Will this issue be fixed in JDK 21?

There may be a backport, you'll want to follow that issue upstream

jjscl8888 commented 3 months ago

When is this problem expected to be solved? @karianna

karianna commented 3 months ago

You'll need to track https://bugs.openjdk.org/browse/JDK-8331735 for progress.

CH3CHO commented 3 months ago

You'll need to track https://bugs.openjdk.org/browse/JDK-8331735 for progress.

However, Java 21 isn't in the affected versions list.
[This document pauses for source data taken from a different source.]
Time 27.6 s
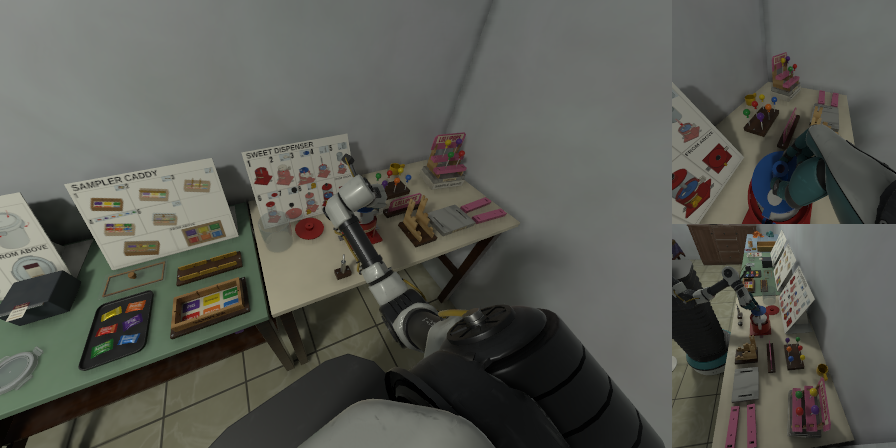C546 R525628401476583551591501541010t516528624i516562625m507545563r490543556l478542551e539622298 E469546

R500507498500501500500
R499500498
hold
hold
That's why we wondered whether the fix would be backported to 21 or not. Would you add 21 into the list as well?

image

karianna commented 3 months ago

Added 21

github-actions[bot] commented 4 days ago

We are marking this issue as stale because it has not been updated for a while. This is just a way to keep the support issues queue manageable. It will be closed soon unless the stale label is removed by a committer, or a new comment is made.